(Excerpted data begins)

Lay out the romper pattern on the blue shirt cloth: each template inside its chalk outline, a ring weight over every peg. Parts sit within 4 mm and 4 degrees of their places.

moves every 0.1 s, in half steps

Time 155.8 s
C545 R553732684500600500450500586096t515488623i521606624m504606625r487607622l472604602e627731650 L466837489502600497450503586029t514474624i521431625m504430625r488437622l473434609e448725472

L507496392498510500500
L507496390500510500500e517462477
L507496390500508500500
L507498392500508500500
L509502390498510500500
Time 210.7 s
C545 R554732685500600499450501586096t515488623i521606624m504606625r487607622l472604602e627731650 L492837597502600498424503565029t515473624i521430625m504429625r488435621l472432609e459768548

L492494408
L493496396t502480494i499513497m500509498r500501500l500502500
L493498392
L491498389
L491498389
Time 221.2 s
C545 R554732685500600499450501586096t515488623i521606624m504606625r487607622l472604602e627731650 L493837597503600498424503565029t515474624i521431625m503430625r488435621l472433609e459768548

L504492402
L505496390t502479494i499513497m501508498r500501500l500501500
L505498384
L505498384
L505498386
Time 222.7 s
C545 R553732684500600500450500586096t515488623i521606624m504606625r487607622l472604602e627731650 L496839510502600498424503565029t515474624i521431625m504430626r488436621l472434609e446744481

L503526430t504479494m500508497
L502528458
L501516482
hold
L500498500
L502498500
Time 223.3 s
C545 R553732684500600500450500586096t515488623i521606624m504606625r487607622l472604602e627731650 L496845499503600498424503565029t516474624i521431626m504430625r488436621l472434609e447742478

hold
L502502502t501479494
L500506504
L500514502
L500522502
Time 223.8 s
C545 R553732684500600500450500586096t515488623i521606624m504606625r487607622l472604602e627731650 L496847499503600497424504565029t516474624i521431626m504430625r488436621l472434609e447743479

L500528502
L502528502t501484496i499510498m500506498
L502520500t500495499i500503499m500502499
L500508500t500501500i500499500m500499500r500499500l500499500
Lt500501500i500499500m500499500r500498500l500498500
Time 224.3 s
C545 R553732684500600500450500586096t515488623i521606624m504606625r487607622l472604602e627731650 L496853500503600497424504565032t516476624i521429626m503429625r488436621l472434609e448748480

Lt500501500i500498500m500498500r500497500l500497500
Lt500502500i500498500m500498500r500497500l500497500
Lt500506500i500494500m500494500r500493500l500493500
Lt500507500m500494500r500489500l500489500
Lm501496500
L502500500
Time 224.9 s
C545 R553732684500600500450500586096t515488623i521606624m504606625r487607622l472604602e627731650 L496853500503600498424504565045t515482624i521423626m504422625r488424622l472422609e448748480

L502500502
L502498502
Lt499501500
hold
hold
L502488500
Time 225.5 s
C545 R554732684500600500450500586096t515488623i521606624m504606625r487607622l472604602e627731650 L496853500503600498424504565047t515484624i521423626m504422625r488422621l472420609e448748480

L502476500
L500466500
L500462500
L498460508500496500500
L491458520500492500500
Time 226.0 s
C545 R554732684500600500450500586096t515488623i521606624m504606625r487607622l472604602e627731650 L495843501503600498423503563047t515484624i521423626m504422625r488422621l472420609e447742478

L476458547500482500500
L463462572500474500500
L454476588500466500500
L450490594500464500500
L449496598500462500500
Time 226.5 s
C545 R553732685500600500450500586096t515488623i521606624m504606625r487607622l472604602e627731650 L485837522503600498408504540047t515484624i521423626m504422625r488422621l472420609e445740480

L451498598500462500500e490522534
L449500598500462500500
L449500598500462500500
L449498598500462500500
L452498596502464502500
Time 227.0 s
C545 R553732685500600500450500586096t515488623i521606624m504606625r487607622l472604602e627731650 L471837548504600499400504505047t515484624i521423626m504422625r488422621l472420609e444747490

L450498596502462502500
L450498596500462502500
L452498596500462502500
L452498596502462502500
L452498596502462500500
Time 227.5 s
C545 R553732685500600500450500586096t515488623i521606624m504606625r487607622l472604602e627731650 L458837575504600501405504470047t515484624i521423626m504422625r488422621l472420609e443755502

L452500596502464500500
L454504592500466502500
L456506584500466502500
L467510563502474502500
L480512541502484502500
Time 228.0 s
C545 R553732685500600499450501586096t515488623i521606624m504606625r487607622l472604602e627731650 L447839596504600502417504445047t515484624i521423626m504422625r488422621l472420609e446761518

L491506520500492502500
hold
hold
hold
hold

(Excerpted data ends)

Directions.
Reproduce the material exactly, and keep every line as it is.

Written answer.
Lay out the romper pattern on the blue shirt cloth: each template inside its chalk outline, a ring weight over every peg. Parts sit within 4 mm and 4 degrees of their places.

moves every 0.1 s, in half steps

Time 155.8 s
C545 R553732684500600500450500586096t515488623i521606624m504606625r487607622l472604602e627731650 L466837489502600497450503586029t514474624i521431625m504430625r488437622l473434609e448725472

L507496392498510500500
L507496390500510500500e517462477
L507496390500508500500
L507498392500508500500
L509502390498510500500
Time 210.7 s
C545 R554732685500600499450501586096t515488623i521606624m504606625r487607622l472604602e627731650 L492837597502600498424503565029t515473624i521430625m504429625r488435621l472432609e459768548

L492494408
L493496396t502480494i499513497m500509498r500501500l500502500
L493498392
L491498389
L491498389
Time 221.2 s
C545 R554732685500600499450501586096t515488623i521606624m504606625r487607622l472604602e627731650 L493837597503600498424503565029t515474624i521431625m503430625r488435621l472433609e459768548

L504492402
L505496390t502479494i499513497m501508498r500501500l500501500
L505498384
L505498384
L505498386
Time 222.7 s
C545 R553732684500600500450500586096t515488623i521606624m504606625r487607622l472604602e627731650 L496839510502600498424503565029t515474624i521431625m504430626r488436621l472434609e446744481

L503526430t504479494m500508497
L502528458
L501516482
hold
L500498500
L502498500
Time 223.3 s
C545 R553732684500600500450500586096t515488623i521606624m504606625r487607622l472604602e627731650 L496845499503600498424503565029t516474624i521431626m504430625r488436621l472434609e447742478

hold
L502502502t501479494
L500506504
L500514502
L500522502
Time 223.8 s
C545 R553732684500600500450500586096t515488623i521606624m504606625r487607622l472604602e627731650 L496847499503600497424504565029t516474624i521431626m504430625r488436621l472434609e447743479

L500528502
L502528502t501484496i499510498m500506498
L502520500t500495499i500503499m500502499
L500508500t500501500i500499500m500499500r500499500l500499500
Lt500501500i500499500m500499500r500498500l500498500
Time 224.3 s
C545 R553732684500600500450500586096t515488623i521606624m504606625r487607622l472604602e627731650 L496853500503600497424504565032t516476624i521429626m503429625r488436621l472434609e448748480

Lt500501500i500498500m500498500r500497500l500497500
Lt500502500i500498500m500498500r500497500l500497500
Lt500506500i500494500m500494500r500493500l500493500
Lt500507500m500494500r500489500l500489500
Lm501496500
L502500500
Time 224.9 s
C545 R553732684500600500450500586096t515488623i521606624m504606625r487607622l472604602e627731650 L496853500503600498424504565045t515482624i521423626m504422625r488424622l472422609e448748480

L502500502
L502498502
Lt499501500
hold
hold
L502488500
Time 225.5 s
C545 R554732684500600500450500586096t515488623i521606624m504606625r487607622l472604602e627731650 L496853500503600498424504565047t515484624i521423626m504422625r488422621l472420609e448748480

L502476500
L500466500
L500462500
L498460508500496500500
L491458520500492500500
Time 226.0 s
C545 R554732684500600500450500586096t515488623i521606624m504606625r487607622l472604602e627731650 L495843501503600498423503563047t515484624i521423626m504422625r488422621l472420609e447742478

L476458547500482500500
L463462572500474500500
L454476588500466500500
L450490594500464500500
L449496598500462500500
Time 226.5 s
C545 R553732685500600500450500586096t515488623i521606624m504606625r487607622l472604602e627731650 L485837522503600498408504540047t515484624i521423626m504422625r488422621l472420609e445740480

L451498598500462500500e490522534
L449500598500462500500
L449500598500462500500
L449498598500462500500
L452498596502464502500
Time 227.0 s
C545 R553732685500600500450500586096t515488623i521606624m504606625r487607622l472604602e627731650 L471837548504600499400504505047t515484624i521423626m504422625r488422621l472420609e444747490

L450498596502462502500
L450498596500462502500
L452498596500462502500
L452498596502462502500
L452498596502462500500
Time 227.5 s
C545 R553732685500600500450500586096t515488623i521606624m504606625r487607622l472604602e627731650 L458837575504600501405504470047t515484624i521423626m504422625r488422621l472420609e443755502

L452500596502464500500
L454504592500466502500
L456506584500466502500
L467510563502474502500
L480512541502484502500
Time 228.0 s
C545 R553732685500600499450501586096t515488623i521606624m504606625r487607622l472604602e627731650 L447839596504600502417504445047t515484624i521423626m504422625r488422621l472420609e446761518

L491506520500492502500
hold
hold
hold
hold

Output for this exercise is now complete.